La campagna elettorale per il voto anticipato sarà una campagna elettorale europea. Non solo perché il tema dell’appartenenza dell’Italia alla zona euro è tornato a essere centrale, dopo che domenica scorsa l’ipotesi di un governo fra Movimento 5 Stelle e Lega è saltata per il sospetto del Quirinale che la nomina di Paolo Savona a ministro dell’Economia portasse all’uscita del Paese dalla moneta unica. E non lo sarà nemmeno perché avrà addosso gli occhi delle istituzioni comunitarie, insieme a quelli dei governi dei Paesi alleati: questo è già accaduto il 4 marzo. Sarà una campagna elettorale europea, perché quel che sta accadendo in Italia è già diventato un rito di passaggio per quei partiti euroscettici, populisti, nazionalisti e identitari che dir si voglia che nei loro Paesi non sono riusciti ad arrivare tanto vicini al potere quanto i due partiti italiani guidati da Luigi Di Maio e Matteo Salvini.
Non è un caso che le elezioni italiane siano spesso paragonate all’estero al voto per la Brexit, avvenuto ormai due anni fa. Perché ha rappresentato una svolta. Conviene dunque guardare con uno sguardo più ampio a quello che sta accadendo in Italia, cercando di non concentrarsi solo sulle beghe di cortile, le liti televisive, le scaramucce fra diverse correnti politiche. Occorre orientarsi osservando come il contesto politico e sociale europeo si sia progressivamente trasformato negli ultimi anni, pur senza gli strappi annunciati. Le elezioni italiane si collocano in un trend che in buona parte del continente sta condizionando l’opinione pubblica da almeno quattro anni. Dalle elezioni Europee del 2014, che sono state caratterizzate dal successo dei partiti euroscettici che allora chiedevano espressamente due cose. Uscire dall’euro o direttamente dall’Unione Europea, come è accaduto appunto in Gran Bretagna, e bloccare le nuove migrazioni. Da allora, ogni singola elezione nazionale o locale nei principali Paesi europei è diventata un test (pretestuoso o meno) anche sulla fiducia nel processo di integrazione europeo e nelle istituzioni che lo gestiscono.

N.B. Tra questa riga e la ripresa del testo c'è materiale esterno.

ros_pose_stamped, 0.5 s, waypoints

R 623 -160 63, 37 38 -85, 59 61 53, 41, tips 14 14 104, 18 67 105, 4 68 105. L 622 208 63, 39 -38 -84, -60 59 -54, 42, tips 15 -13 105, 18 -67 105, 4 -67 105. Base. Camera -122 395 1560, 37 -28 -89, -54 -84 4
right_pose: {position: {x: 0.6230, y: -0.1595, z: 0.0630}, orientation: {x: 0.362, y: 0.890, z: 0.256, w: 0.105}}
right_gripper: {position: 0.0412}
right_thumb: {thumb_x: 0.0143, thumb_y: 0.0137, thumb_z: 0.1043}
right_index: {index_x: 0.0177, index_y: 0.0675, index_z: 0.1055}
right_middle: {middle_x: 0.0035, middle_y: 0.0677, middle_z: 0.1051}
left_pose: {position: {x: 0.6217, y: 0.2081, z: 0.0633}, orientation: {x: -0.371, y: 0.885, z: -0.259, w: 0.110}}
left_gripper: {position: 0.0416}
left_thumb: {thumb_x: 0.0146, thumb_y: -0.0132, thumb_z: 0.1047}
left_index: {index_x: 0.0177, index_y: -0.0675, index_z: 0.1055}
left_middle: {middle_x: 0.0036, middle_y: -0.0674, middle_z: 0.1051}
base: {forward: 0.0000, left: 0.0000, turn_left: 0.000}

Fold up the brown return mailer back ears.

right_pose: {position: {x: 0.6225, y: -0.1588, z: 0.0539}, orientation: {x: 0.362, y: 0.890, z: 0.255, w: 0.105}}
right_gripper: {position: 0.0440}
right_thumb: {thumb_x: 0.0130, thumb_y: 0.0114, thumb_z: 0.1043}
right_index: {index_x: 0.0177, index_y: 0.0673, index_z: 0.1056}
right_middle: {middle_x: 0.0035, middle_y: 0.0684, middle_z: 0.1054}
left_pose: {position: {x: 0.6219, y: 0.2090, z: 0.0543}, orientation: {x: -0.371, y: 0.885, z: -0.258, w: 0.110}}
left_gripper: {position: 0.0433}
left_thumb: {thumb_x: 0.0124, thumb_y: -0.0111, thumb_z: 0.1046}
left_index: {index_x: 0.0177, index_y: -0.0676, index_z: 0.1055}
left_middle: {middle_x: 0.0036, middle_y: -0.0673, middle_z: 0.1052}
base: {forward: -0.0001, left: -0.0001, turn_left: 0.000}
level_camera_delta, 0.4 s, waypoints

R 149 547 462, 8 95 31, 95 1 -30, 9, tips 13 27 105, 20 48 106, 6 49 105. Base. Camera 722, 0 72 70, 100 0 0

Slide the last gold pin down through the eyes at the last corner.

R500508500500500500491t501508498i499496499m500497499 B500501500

Conviene dunque guardare con uno sguardo più ampio a quello che sta accadendo in Italia, cercando di non concentrarsi solo sulle beghe di cortile, le liti televisive, le scaramucce fra diverse correnti politiche. Occorre orientarsi osservando come il contesto politico e sociale europeo si sia progressivamente trasformato negli ultimi anni, pur senza gli strappi annunciati
E’ stato un voto pro o contro le politiche dell’Unione Europea quello del 2014: in Francia il Front National di Marine Le Pen e in Gran Bretagna l’Ukip di Nigel Farage risultarono i partiti più votati nei rispettivi Paesi. E’ stato un voto pro o contro le politiche dell’Unione Europea quello delle elezioni che si sono tenute nel 2015 nella Grecia di Alexis Tsipras, referendum compreso. E’ stato un voto pro o contro le politiche dell’Unione Europea, appunto, la Brexit, nel 2016. Sono stati un voto pro o contro le politiche dell’Unione Europea quello delle presidenziali in Francia e quelli delle legislative nei Paesi Bassi e in Austria, nel 2017. Persino nella Germania della cancelliera Angela Merkel le voci critiche verso l’unione monetaria si sono fatte più forti. Tralasciando poi gli exploit dei nazionalisti nell’est Europa, eccoci arrivati al 2018. All’Italia. Pensare che la forza elettorale di M5S e Lega sia solo una questione italiana è insomma fuorviante. E sfidare questi due partiti a sfoderare più chiaramente il loro anti-europeismo è probabilmente un azzardo: anche perché l’Italia, di tutti questi Paesi citati, è quello che in questo momento ha la maggioranza più chiaramente schierata contro le politiche Ue, con tutte le altre forze prive della capacità di compensare questa posizione in maniera efficace. In Austria, il Paese più vicino all’Italia in cui la destra nazionalista (la Fpoe alleata di Salvini e Le Pen) è tornata al potere da pochi mesi, il governo è sostenuto da una coalizione in cui la prima forza sono i Popolari, che hanno adottato posizioni radicali sui temi identitari e securitari ma hanno spuntato le velleità degli alleati che chiedevano di abbandonare l’euro.
Se una cosa hanno indicato tutte queste elezioni avvenute dal 2014 in avanti è che una parte sempre più consistente dell’elettorato vuole poter far pesare il proprio voto. E l’unico argomento, pur razionale, che non serve a convincerli è quello dei mercati: chi sostiene M5S e Lega molto probabilmente ritiene che sia l’economia a dover essere al servizio della politica, non il contrario. Ed è un vento che non soffia solo su Roma. E riguarda sia la destra sia la sinistra.